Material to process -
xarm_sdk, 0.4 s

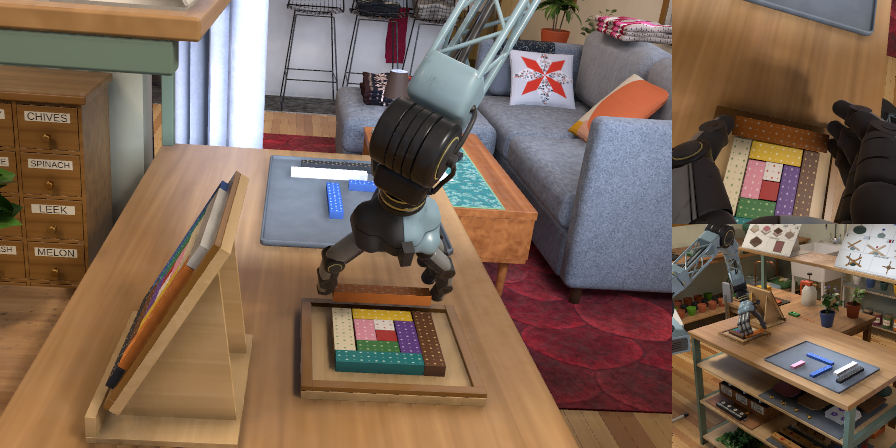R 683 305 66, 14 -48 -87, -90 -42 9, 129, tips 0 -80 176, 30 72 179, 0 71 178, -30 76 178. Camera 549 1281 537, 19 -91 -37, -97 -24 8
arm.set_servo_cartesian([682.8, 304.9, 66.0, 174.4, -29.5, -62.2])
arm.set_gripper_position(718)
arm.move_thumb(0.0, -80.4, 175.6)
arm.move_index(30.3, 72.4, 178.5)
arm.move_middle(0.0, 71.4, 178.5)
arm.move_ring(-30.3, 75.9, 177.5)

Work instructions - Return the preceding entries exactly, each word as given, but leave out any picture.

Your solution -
xarm_sdk, 0.4 s

R 683 305 66, 14 -48 -87, -90 -42 9, 129, tips 0 -80 176, 30 72 179, 0 71 178, -30 76 178. Camera 549 1281 537, 19 -91 -37, -97 -24 8
arm.set_servo_cartesian([682.8, 304.9, 66.0, 174.4, -29.5, -62.2])
arm.set_gripper_position(718)
arm.move_thumb(0.0, -80.4, 175.6)
arm.move_index(30.3, 72.4, 178.5)
arm.move_middle(0.0, 71.4, 178.5)
arm.move_ring(-30.3, 75.9, 177.5)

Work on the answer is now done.